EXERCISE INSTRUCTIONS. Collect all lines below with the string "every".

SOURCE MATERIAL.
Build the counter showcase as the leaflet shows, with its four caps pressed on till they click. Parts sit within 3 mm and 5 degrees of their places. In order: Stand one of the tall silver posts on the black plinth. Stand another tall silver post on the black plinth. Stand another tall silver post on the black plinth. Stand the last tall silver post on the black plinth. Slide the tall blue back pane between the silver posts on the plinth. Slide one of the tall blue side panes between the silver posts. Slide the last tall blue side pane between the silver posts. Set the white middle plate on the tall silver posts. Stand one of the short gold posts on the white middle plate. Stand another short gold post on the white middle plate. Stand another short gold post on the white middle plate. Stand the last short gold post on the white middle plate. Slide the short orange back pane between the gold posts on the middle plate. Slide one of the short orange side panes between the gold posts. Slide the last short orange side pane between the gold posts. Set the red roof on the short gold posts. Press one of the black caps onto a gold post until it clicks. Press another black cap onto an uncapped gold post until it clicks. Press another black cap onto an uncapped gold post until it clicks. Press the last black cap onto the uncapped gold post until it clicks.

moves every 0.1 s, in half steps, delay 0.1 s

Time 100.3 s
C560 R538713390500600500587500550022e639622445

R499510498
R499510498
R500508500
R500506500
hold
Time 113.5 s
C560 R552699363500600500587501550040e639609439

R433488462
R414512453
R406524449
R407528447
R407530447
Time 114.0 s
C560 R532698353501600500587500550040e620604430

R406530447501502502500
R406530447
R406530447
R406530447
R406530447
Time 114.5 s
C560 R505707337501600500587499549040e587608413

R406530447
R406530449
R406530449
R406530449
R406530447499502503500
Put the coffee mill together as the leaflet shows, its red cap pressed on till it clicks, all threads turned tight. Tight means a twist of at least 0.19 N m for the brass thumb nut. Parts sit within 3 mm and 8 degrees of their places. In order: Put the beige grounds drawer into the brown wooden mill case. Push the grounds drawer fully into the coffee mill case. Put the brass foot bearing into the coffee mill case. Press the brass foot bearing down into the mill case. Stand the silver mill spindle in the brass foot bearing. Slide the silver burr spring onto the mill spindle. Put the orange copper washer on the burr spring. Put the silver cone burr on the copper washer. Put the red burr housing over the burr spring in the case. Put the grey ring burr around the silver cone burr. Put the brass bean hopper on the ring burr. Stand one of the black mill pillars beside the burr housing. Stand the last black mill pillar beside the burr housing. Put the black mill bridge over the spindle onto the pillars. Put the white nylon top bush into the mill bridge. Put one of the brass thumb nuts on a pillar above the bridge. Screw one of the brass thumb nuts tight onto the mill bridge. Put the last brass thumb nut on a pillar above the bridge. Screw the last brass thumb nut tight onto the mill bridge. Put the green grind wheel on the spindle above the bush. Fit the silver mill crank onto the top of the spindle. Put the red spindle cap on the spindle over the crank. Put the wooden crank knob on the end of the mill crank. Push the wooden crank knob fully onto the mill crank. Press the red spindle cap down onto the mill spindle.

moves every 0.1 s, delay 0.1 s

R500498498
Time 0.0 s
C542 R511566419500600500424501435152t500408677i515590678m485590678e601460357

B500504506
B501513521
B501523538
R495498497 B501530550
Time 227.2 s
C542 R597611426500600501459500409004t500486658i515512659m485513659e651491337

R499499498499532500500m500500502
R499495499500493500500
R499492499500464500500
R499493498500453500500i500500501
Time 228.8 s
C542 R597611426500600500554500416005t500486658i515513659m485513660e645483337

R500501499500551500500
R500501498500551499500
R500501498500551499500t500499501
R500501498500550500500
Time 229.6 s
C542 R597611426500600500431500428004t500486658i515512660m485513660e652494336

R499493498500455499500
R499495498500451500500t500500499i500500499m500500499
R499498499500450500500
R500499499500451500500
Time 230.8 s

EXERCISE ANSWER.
moves every 0.1 s, in half steps, delay 0.1 s
moves every 0.1 s, delay 0.1 s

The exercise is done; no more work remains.